A titre subsidiaire, elle fait valoir :
- le non respect de la condition tenant à la désignation de la maladie prise en charge. Elle soutient que la caisse a décidé de prendre en charge une maladie différente de celle médicalement constatée sur le CMI, de celle déclarée sur le formulaire CERFA et de celle ayant fait l'objet de l'instruction par voie de questionnaire. Elle fait remarquer que les conditions fixées au tableau pour la tendinopathie chronique non rompue non calcifiante avec ou sans enthésopathie de la coiffe des rotateurs objectivée par IRM, d'une part, et pour la rupture partielle ou transfixiante de la coiffe des rotateurs objectivée par IRM, d'autre part, diffèrent. Elle fait également remarquer que le médecin conseil a manifesté son accord sur le diagnostic figurant au CMI, rendant la décision de la caisse incompréhensible et injustifiée. Elle en déduit que la pathologie constatée le 11 avril 2012 (tendinopathie de la coiffe des rotateurs) ne pouvait être prise en charge au titre d'une rupture de la coiffe des rotateurs.
L'employeur ajoute que la caisse ne justifie pas de la réalisation d'une IRM dans la mesure où aucune pièce médicale n'est versée au dossier. Il admet qu'un acte d'imagerie du 5 juillet 2012 a été remboursé pour le compte de Mme [G], mais estime que rien ne permet d'affirmer que cet acte correspondrait à la réalisation d'une IRM, et relève à cet égard que le médecin conseil n'en fait pas état. Il fait valoir que la caisse ne peut se retrancher derrière l'avis du médecin conseil pour affirmer que les conditions du tableau 57 A sont satisfaites, et que la preuve de la réunion des conditions du tableau, dont la charge pèse sur la caisse, doit nécessairement ressortir d'un document médical. Selon l'employeur, la caisse ne prouve pas que le diagnostic qui a conduit Mme [G] à souscrire sa déclaration a bien été établi dans les conditions prévues par le tableau 57 A.
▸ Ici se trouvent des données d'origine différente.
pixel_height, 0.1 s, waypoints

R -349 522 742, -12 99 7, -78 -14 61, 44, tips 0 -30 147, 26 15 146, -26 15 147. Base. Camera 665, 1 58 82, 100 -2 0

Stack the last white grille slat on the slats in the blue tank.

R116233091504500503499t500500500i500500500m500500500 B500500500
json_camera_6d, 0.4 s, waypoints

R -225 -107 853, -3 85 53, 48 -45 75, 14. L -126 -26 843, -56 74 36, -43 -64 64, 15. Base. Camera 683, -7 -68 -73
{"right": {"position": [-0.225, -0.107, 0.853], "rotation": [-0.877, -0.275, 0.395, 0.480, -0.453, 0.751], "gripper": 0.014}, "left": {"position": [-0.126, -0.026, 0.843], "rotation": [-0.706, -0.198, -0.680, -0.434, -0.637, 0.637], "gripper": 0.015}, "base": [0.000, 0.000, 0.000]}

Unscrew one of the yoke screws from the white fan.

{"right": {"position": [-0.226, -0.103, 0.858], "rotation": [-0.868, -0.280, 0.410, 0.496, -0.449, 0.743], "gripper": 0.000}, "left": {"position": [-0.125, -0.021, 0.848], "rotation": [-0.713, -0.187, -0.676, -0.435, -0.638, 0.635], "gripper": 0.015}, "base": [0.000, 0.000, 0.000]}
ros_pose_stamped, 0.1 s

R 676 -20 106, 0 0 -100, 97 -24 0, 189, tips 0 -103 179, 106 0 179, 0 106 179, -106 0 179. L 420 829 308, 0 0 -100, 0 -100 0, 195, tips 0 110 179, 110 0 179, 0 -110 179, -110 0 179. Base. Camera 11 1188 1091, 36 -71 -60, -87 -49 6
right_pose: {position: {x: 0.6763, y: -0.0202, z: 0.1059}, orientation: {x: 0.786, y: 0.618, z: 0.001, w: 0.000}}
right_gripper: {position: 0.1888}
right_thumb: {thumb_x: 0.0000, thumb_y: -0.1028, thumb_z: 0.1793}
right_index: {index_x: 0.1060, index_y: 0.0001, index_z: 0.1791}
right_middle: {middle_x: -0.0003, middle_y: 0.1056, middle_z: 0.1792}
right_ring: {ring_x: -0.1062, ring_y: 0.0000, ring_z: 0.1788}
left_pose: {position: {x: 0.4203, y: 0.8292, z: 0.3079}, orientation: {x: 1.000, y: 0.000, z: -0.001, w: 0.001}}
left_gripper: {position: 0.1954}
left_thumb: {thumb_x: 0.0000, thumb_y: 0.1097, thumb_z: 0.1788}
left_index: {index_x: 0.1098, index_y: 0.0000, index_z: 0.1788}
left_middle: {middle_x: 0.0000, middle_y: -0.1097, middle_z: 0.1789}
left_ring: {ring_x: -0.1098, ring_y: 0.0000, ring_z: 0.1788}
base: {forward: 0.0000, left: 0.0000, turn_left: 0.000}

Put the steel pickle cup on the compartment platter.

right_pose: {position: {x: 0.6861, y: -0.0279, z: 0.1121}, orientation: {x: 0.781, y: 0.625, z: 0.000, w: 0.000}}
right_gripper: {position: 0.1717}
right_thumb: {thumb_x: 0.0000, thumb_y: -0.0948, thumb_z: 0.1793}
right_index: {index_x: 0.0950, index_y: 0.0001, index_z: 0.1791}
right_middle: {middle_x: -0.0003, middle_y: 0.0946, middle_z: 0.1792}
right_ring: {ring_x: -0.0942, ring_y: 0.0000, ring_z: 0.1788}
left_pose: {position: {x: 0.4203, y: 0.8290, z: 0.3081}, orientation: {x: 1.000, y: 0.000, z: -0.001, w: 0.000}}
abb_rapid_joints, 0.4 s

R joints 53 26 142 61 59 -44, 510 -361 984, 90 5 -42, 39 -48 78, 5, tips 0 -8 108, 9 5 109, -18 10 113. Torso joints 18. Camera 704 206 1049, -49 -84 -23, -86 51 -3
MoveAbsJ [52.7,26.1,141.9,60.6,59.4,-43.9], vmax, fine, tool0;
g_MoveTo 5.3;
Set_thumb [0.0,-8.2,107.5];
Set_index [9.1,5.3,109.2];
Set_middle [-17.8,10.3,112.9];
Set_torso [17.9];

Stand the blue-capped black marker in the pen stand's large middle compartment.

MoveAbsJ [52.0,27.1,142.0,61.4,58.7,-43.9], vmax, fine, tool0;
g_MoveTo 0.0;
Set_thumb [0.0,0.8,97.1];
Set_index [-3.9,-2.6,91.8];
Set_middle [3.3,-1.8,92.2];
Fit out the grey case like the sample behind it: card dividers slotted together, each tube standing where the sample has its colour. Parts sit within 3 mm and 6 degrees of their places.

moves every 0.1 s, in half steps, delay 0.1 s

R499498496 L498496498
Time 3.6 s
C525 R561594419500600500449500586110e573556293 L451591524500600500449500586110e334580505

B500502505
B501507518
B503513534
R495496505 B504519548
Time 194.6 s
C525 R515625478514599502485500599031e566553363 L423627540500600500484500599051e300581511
- le non respect de la condition tenant à l'exposition aux risques susceptibles de générer la pathologie du tableau 57 A. L'employeur soutient que les questionnaires renseignés par l'employeur et par la salariée ne permettent pas de caractériser les gestes et durées visés au tableau ; que l'enquête, qui ne repose que sur des entretiens, comporte des conclusions non vérifiables ; que la salariée n'était plus exposée au risque depuis plus de deux ans au moment de la déclaration de maladie professionnelle dès lors que des élévateurs électriques ont permis d'éviter la manutention à partir de 2010.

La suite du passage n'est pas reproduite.